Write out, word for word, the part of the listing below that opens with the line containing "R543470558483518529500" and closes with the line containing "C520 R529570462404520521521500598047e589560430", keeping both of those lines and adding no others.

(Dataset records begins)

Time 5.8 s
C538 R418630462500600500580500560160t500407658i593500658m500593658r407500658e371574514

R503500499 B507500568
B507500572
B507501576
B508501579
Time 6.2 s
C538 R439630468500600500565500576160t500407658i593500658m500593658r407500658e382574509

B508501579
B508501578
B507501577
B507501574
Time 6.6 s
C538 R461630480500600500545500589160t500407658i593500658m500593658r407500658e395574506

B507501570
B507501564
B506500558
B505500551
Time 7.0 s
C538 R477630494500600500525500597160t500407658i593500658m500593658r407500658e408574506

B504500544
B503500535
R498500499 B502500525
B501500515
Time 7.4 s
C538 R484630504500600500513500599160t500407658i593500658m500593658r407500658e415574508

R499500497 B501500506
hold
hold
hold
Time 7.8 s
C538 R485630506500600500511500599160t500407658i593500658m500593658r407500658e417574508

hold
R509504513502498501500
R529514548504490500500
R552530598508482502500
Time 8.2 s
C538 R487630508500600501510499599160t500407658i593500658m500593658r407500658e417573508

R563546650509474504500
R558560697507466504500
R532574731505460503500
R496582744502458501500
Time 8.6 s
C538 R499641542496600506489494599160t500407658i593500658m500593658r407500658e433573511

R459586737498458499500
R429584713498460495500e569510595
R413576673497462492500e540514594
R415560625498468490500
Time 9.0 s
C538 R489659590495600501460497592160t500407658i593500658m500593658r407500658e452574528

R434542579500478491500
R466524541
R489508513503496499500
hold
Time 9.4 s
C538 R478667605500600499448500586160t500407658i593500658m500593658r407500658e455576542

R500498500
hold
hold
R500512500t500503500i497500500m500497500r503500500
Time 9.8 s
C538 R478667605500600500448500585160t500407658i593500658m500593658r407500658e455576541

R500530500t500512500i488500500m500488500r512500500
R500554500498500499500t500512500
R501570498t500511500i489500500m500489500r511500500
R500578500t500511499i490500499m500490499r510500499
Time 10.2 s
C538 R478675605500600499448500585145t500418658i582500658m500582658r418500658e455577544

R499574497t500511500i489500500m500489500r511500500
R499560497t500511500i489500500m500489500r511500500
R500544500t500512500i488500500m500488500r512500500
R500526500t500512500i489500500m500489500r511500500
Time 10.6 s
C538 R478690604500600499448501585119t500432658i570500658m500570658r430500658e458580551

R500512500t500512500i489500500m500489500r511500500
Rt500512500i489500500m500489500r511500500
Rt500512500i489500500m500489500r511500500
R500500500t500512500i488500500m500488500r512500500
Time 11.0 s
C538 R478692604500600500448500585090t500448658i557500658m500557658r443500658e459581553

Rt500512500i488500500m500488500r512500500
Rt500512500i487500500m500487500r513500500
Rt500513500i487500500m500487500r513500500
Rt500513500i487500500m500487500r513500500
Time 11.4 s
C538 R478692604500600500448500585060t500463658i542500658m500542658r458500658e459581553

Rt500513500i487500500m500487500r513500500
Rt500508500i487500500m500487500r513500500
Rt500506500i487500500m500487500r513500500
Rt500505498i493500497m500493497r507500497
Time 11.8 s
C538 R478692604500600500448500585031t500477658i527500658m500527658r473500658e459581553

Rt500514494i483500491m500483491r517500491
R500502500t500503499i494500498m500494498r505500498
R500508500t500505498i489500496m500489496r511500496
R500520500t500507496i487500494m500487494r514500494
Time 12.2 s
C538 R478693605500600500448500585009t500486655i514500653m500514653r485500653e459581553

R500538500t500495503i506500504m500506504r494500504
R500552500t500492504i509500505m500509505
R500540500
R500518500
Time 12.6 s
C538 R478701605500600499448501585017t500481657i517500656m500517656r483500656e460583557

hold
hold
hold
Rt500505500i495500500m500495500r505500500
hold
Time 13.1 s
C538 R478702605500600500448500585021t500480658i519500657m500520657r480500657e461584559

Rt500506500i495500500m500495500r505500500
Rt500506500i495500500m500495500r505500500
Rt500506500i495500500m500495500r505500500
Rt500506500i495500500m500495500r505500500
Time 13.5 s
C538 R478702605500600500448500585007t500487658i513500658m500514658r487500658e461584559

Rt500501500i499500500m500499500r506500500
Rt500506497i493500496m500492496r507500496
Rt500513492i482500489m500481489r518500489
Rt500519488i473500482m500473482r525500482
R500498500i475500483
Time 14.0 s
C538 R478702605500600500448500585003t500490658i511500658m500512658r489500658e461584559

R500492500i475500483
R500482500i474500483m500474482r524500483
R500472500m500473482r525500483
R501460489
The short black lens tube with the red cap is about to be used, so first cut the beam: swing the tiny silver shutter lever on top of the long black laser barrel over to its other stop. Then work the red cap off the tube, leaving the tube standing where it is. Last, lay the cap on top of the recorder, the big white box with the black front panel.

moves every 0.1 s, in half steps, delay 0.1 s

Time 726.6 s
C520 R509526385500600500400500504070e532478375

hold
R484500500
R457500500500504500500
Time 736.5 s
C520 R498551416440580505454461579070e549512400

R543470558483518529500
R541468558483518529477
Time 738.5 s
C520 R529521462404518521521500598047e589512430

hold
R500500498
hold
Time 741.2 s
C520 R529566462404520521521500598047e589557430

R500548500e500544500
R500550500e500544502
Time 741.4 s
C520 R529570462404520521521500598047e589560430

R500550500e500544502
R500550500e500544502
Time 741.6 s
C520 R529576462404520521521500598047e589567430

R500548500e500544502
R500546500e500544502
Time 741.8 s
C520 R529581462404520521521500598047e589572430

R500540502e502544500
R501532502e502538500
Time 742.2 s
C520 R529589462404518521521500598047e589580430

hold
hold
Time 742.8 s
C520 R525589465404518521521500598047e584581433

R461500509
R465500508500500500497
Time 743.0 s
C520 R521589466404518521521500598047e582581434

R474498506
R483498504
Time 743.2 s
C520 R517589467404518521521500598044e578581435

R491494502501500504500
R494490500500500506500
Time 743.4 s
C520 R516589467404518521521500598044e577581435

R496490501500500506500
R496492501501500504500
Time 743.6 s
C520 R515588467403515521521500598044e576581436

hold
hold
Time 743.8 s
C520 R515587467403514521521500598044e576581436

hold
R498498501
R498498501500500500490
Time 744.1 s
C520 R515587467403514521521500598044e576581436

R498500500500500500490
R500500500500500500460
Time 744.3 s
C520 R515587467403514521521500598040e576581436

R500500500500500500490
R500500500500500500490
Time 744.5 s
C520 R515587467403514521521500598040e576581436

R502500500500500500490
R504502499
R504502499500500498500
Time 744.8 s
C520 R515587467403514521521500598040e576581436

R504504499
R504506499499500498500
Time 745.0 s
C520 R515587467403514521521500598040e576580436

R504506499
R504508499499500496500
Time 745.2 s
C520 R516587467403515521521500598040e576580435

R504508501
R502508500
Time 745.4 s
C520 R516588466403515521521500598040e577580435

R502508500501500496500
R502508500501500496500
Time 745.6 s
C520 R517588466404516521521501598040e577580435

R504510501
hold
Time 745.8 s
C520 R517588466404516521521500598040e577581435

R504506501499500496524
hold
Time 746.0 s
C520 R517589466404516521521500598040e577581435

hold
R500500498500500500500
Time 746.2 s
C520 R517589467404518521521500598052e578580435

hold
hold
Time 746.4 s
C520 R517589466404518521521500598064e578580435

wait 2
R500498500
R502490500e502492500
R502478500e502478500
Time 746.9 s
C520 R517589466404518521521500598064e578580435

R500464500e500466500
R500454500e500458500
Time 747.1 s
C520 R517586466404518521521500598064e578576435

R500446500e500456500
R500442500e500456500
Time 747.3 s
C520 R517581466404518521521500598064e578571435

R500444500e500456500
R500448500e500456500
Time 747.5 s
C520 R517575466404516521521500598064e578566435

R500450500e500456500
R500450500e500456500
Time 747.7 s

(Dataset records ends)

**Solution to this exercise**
R543470558483518529500
R541468558483518529477
Time 738.5 s
C520 R529521462404518521521500598047e589512430

hold
R500500498
hold
Time 741.2 s
C520 R529566462404520521521500598047e589557430

R500548500e500544500
R500550500e500544502
Time 741.4 s
C520 R529570462404520521521500598047e589560430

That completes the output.